Он улыбнулся и ответил, что охотно пойдет с нами, только подготовит свой мольберт. Пока Кармин одевался в другой комнате, я собрала тюбики с красками, чтобы разложить их по цветам, Мелих помогал мне, стоя на коленях на полу, затем мы сложили коробку с красками в большую тряпочную сумку вместе с кисточками, пачкой бумаги и странной длинной ручкой с вогнутым, заостренным концом, с помощью которой он и вырезал контуры на картине. Жозеф вертелся вокруг нас, виляя хвостом, он знал, что мы идем гулять, на него не наденут поводок и он сможет играть с Мелихом, потому что Кармин будет не один. Я набросила лямку сумки на плечо, и, когда Кармин, вкусно пахнущий одеколоном, вернулся, мы двинулись в путь. Мое сердце неистово колотилось, и я с трудом заставляла себя не ускорять шаг. Я приукрасила себя сегодня утром — подровняла челку, попросив Мелиха подержать мне зеркало, и надела маленькие золотые сережки, которые мне подарил Адем и которые почти никогда не носила. Моя юбка и блузка были слишком яркими и не слишком хорошо сочетались, я заметила это, увидев свое отражение в витрине булочной; я собиралась на встречу к тебе с волнением новобрачной. Мелих и Жозеф бежали впереди, но иногда, запыхавшись, останавливались, чтобы подождать нас. И тогда Мелих поднимал собачьи уши, чтобы они торчали вверх, и кричал: «Смотрите, полицейская собака, смотрите, Кармин», — и Кармин улыбался; я много раз ругала за это сына, но он все время забывал.
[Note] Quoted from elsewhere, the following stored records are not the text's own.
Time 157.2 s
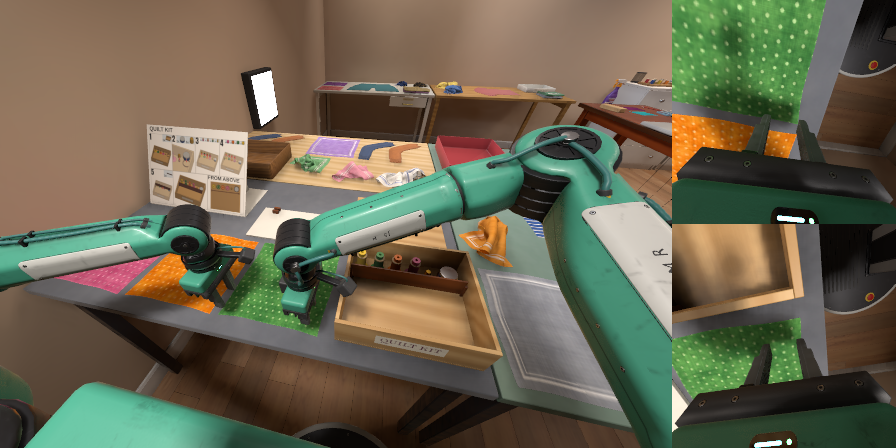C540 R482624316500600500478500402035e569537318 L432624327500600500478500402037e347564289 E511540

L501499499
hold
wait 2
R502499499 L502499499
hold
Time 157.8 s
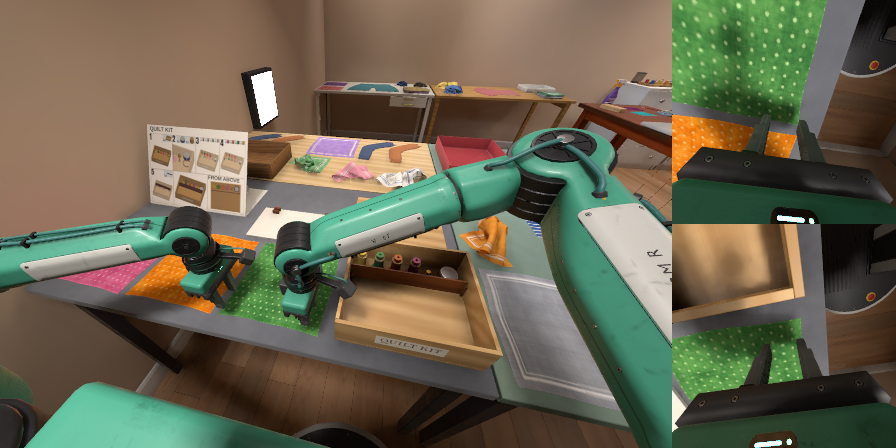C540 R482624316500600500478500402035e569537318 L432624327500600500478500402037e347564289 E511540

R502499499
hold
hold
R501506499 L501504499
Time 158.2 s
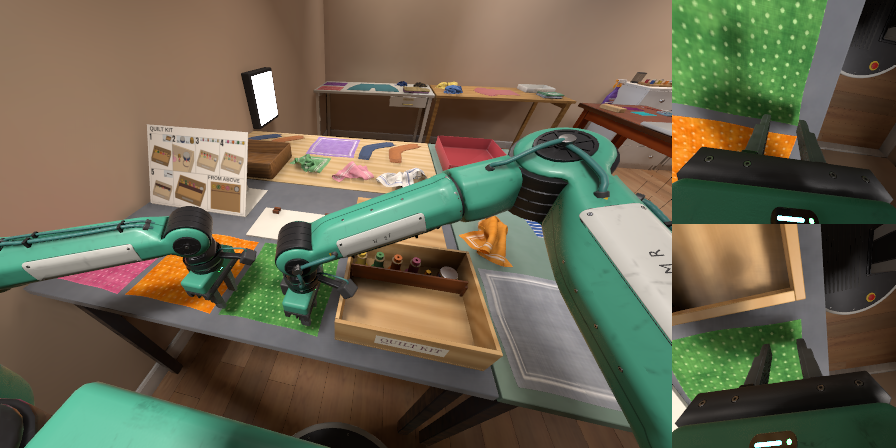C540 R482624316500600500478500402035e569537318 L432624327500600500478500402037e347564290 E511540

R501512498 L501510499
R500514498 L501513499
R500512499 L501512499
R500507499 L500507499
Когда мы подошли к ограде, залитый солнцем парк светился и не имел ничего общего с той широкой рекой, которая представлялась мне накануне вечером, рекой, несущей в глубинах темных вод ил и крупную невидимую рыбу. И теперь я уцепилась за руку Кармина, он, конечно, заметил это, но не произнес ни слова. В загоне стояли два оседланных, привязанных пони. Казалось, они спят, смежив веки и опустив головы, но что могло сниться пони? Мы прошлись немного по лужайке, трава была свежей и довольно высокой, из-за недавних дождей и жары она быстро выросла. Я огляделась вокруг, но не увидела никого, кроме женщин, гулявших с маленькими детьми, девочки, лежащей в одиночестве на траве, старушки с птицами, сидящей на скамейке, — скрюченной старушки, похожей на странный бурый утес; в небе пролетел неизвестно откуда взявшийся воздушный шарик. Было очень жарко, и, наверное, мое волнение передалось Кармину, потому что он вдруг остановился, глубоко дыша, а когда я повернулась к нему, то заметила, что он весь в поту.